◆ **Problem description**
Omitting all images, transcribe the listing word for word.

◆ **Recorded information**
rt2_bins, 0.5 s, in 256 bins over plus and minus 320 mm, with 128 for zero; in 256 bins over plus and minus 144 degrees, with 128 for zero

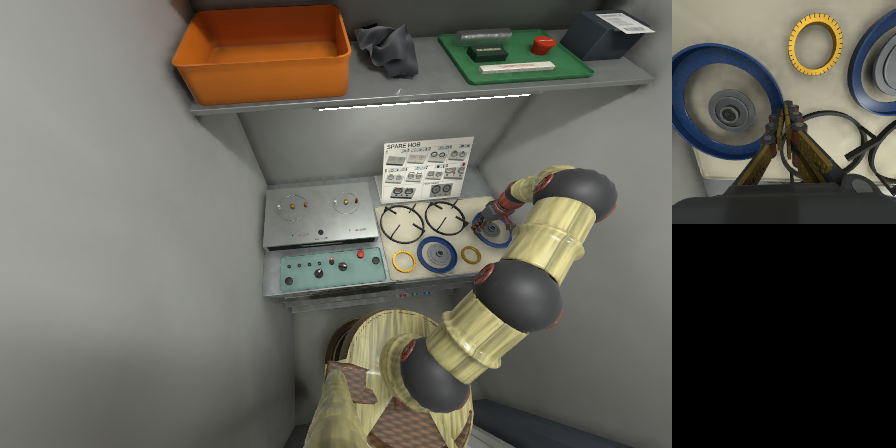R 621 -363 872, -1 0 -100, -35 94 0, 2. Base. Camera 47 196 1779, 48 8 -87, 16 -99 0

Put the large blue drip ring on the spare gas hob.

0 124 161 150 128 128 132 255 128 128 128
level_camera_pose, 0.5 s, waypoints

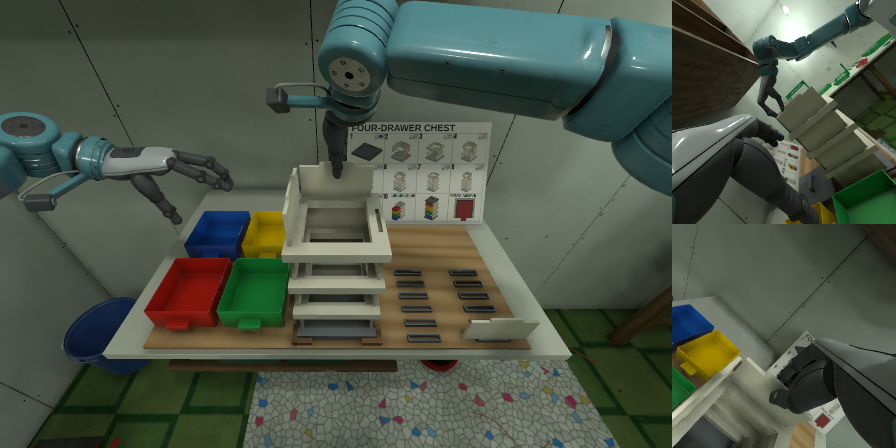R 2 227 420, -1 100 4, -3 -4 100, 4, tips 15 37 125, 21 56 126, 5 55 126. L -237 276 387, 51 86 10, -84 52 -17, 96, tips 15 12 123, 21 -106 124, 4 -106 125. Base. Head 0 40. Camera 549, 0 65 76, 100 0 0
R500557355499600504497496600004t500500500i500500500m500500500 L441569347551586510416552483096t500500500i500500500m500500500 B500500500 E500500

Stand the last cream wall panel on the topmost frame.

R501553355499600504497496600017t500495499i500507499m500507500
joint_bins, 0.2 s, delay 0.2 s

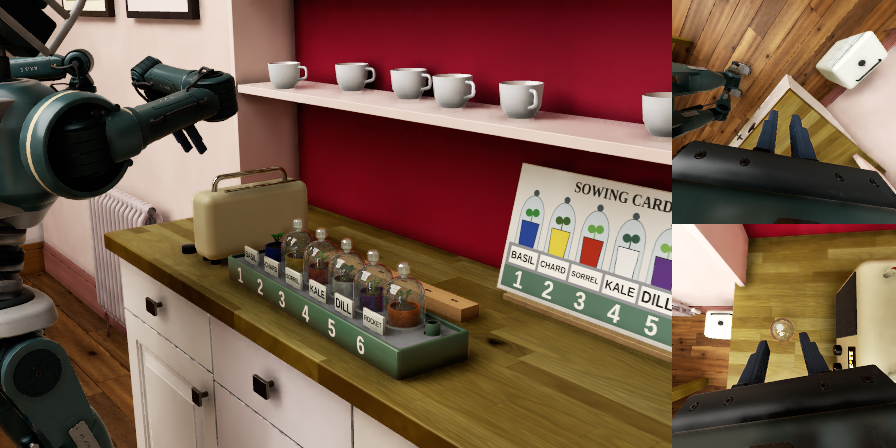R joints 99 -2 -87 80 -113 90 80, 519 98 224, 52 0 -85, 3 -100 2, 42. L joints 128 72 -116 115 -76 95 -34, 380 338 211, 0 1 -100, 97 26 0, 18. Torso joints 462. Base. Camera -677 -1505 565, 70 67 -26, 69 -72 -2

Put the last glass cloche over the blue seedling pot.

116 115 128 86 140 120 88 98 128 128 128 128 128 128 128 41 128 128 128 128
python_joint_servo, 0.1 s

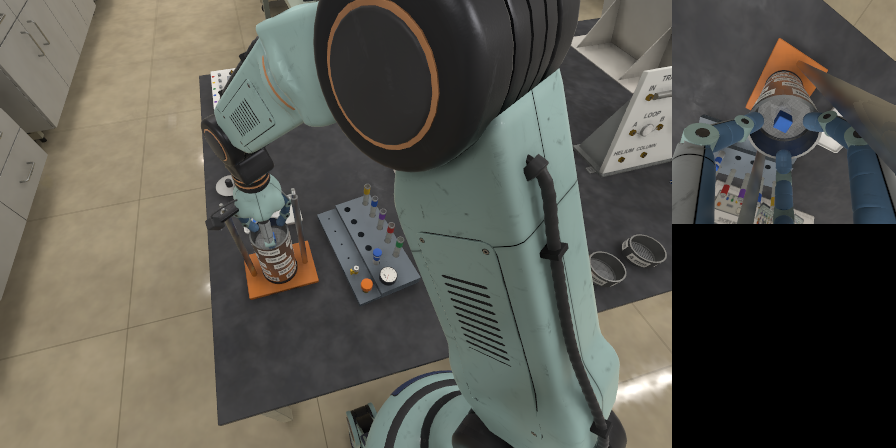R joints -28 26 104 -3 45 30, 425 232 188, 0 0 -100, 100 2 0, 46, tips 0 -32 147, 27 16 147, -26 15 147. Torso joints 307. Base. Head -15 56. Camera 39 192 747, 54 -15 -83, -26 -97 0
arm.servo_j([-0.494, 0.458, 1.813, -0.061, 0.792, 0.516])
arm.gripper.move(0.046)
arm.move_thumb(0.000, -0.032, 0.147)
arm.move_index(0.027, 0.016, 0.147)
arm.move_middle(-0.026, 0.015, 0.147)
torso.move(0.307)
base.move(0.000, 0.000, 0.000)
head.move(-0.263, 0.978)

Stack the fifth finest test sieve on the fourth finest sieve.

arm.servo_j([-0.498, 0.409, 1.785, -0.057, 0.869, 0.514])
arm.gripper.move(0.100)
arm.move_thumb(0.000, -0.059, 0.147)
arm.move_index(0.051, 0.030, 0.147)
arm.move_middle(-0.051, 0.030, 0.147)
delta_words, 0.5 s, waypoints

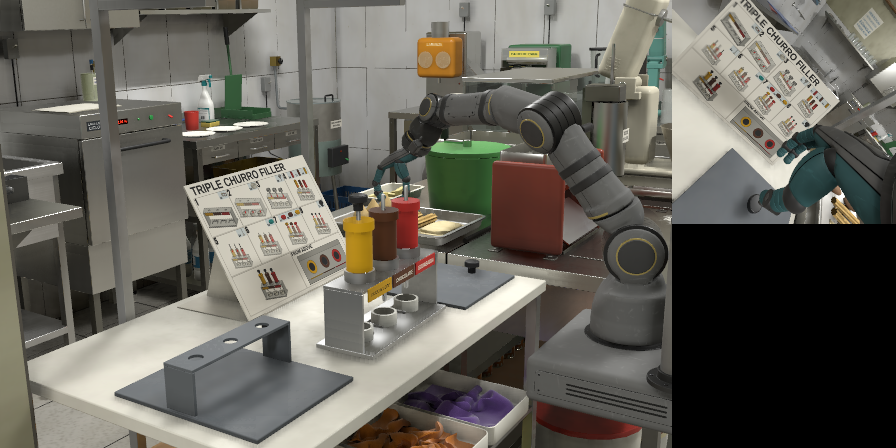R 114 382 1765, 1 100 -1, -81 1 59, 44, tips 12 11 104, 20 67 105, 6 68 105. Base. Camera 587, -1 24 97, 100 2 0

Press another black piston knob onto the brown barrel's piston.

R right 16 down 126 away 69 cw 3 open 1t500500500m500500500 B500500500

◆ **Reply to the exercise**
rt2_bins, 0.5 s, in 256 bins over plus and minus 320 mm, with 128 for zero; in 256 bins over plus and minus 144 degrees, with 128 for zero

R 621 -363 872, -1 0 -100, -35 94 0, 2. Base. Camera 47 196 1779, 48 8 -87, 16 -99 0

Put the large blue drip ring on the spare gas hob.

0 124 161 150 128 128 132 255 128 128 128
level_camera_pose, 0.5 s, waypoints

R 2 227 420, -1 100 4, -3 -4 100, 4, tips 15 37 125, 21 56 126, 5 55 126. L -237 276 387, 51 86 10, -84 52 -17, 96, tips 15 12 123, 21 -106 124, 4 -106 125. Base. Head 0 40. Camera 549, 0 65 76, 100 0 0
R500557355499600504497496600004t500500500i500500500m500500500 L441569347551586510416552483096t500500500i500500500m500500500 B500500500 E500500

Stand the last cream wall panel on the topmost frame.

R501553355499600504497496600017t500495499i500507499m500507500
joint_bins, 0.2 s, delay 0.2 s

R joints 99 -2 -87 80 -113 90 80, 519 98 224, 52 0 -85, 3 -100 2, 42. L joints 128 72 -116 115 -76 95 -34, 380 338 211, 0 1 -100, 97 26 0, 18. Torso joints 462. Base. Camera -677 -1505 565, 70 67 -26, 69 -72 -2

Put the last glass cloche over the blue seedling pot.

116 115 128 86 140 120 88 98 128 128 128 128 128 128 128 41 128 128 128 128
python_joint_servo, 0.1 s

R joints -28 26 104 -3 45 30, 425 232 188, 0 0 -100, 100 2 0, 46, tips 0 -32 147, 27 16 147, -26 15 147. Torso joints 307. Base. Head -15 56. Camera 39 192 747, 54 -15 -83, -26 -97 0
arm.servo_j([-0.494, 0.458, 1.813, -0.061, 0.792, 0.516])
arm.gripper.move(0.046)
arm.move_thumb(0.000, -0.032, 0.147)
arm.move_index(0.027, 0.016, 0.147)
arm.move_middle(-0.026, 0.015, 0.147)
torso.move(0.307)
base.move(0.000, 0.000, 0.000)
head.move(-0.263, 0.978)

Stack the fifth finest test sieve on the fourth finest sieve.

arm.servo_j([-0.498, 0.409, 1.785, -0.057, 0.869, 0.514])
arm.gripper.move(0.100)
arm.move_thumb(0.000, -0.059, 0.147)
arm.move_index(0.051, 0.030, 0.147)
arm.move_middle(-0.051, 0.030, 0.147)
delta_words, 0.5 s, waypoints

R 114 382 1765, 1 100 -1, -81 1 59, 44, tips 12 11 104, 20 67 105, 6 68 105. Base. Camera 587, -1 24 97, 100 2 0

Press another black piston knob onto the brown barrel's piston.

R right 16 down 126 away 69 cw 3 open 1t500500500m500500500 B500500500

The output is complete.